Pickard pointed to Beijing-born pianist Wang Yujia, who will perform
Prokofiev's third piano concerto, as one of the highlights of the season who is
one of the stars of the season along with orchestras which have a global
reputation.
"This year we also have both the Berlin Philharmonic Orchestra and
the Boston Symphony Orchestra, two of the greatest orchestras in the
world," said Pickard.
"We also have newish orchestras, like the
Estonian Festival Orchestra which was only formed a few years ago and the
Russian Orchestra MusicAeterna and their conductor Teodor Currentzis; those two
orchestras are at the Proms for the very first time."
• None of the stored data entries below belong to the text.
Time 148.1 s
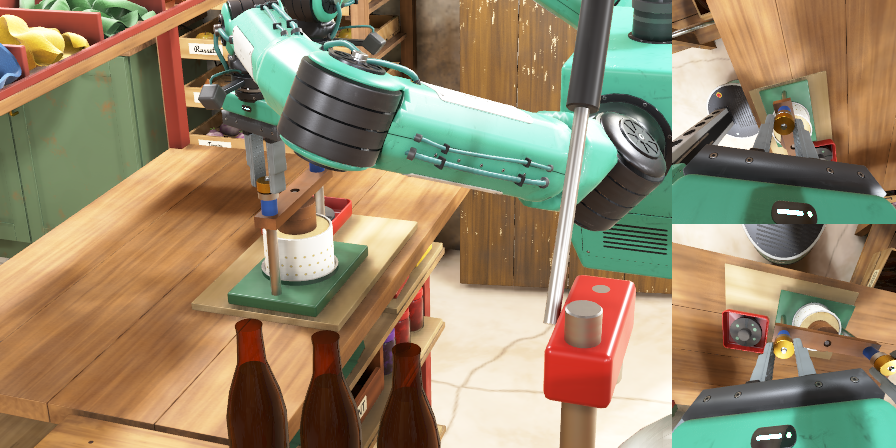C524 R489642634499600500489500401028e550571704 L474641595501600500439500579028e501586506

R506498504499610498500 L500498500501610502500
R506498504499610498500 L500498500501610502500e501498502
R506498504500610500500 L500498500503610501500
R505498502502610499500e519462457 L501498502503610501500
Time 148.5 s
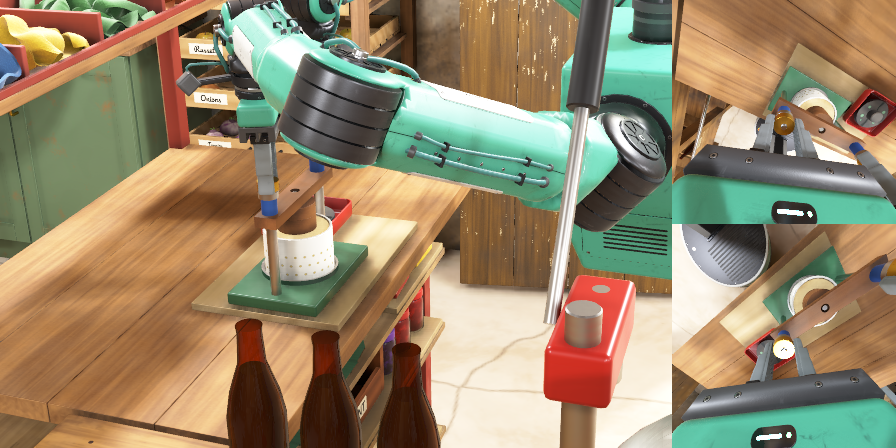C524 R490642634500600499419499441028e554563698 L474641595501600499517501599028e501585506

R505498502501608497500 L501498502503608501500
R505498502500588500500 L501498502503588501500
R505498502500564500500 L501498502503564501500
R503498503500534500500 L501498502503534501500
This year's season also commemorates a range of events that occurred
100 years ago, including the birth of
Leonard Bernstein, who was one of the
most influential musicians of the 20th century, and his work as conductor,
composer, pianist, and educationalist are explored with performances of his
musicals West Side Story and On the Town.
In addition, the season takes inspiration from the end of the First
World War in 1918 with new works commissioned to mark the anniversary.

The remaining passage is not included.